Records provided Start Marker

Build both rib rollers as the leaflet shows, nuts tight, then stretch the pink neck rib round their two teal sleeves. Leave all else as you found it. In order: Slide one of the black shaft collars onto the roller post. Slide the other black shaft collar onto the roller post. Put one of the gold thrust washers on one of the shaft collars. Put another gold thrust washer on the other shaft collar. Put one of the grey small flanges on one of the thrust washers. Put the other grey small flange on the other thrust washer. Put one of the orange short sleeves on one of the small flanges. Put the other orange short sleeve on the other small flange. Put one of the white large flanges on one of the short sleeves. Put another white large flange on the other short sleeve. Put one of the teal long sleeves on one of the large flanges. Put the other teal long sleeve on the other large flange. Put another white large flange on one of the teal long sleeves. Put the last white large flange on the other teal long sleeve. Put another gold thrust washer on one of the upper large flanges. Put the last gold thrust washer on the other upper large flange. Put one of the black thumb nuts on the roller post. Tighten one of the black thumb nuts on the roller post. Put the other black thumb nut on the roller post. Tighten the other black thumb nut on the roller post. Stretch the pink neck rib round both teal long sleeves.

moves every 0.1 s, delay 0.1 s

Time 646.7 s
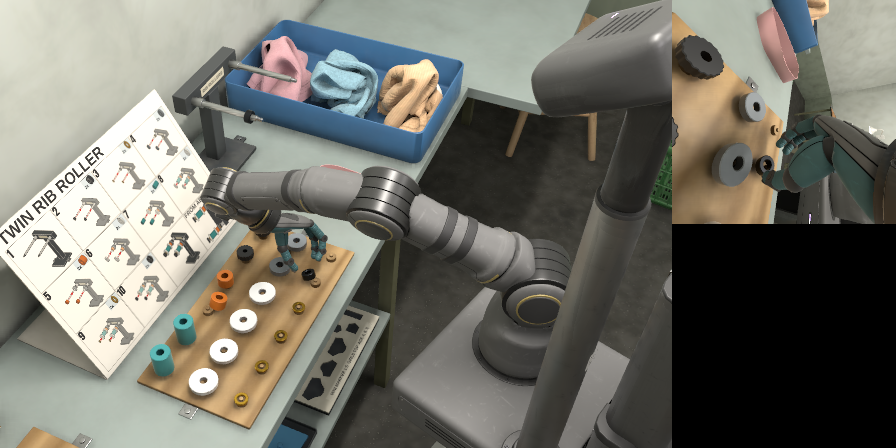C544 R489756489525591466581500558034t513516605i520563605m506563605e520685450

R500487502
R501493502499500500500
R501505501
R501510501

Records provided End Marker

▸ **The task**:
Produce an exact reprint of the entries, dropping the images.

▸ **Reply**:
Build both rib rollers as the leaflet shows, nuts tight, then stretch the pink neck rib round their two teal sleeves. Leave all else as you found it. In order: Slide one of the black shaft collars onto the roller post. Slide the other black shaft collar onto the roller post. Put one of the gold thrust washers on one of the shaft collars. Put another gold thrust washer on the other shaft collar. Put one of the grey small flanges on one of the thrust washers. Put the other grey small flange on the other thrust washer. Put one of the orange short sleeves on one of the small flanges. Put the other orange short sleeve on the other small flange. Put one of the white large flanges on one of the short sleeves. Put another white large flange on the other short sleeve. Put one of the teal long sleeves on one of the large flanges. Put the other teal long sleeve on the other large flange. Put another white large flange on one of the teal long sleeves. Put the last white large flange on the other teal long sleeve. Put another gold thrust washer on one of the upper large flanges. Put the last gold thrust washer on the other upper large flange. Put one of the black thumb nuts on the roller post. Tighten one of the black thumb nuts on the roller post. Put the other black thumb nut on the roller post. Tighten the other black thumb nut on the roller post. Stretch the pink neck rib round both teal long sleeves.

moves every 0.1 s, delay 0.1 s

Time 646.7 s
C544 R489756489525591466581500558034t513516605i520563605m506563605e520685450

R500487502
R501493502499500500500
R501505501
R501510501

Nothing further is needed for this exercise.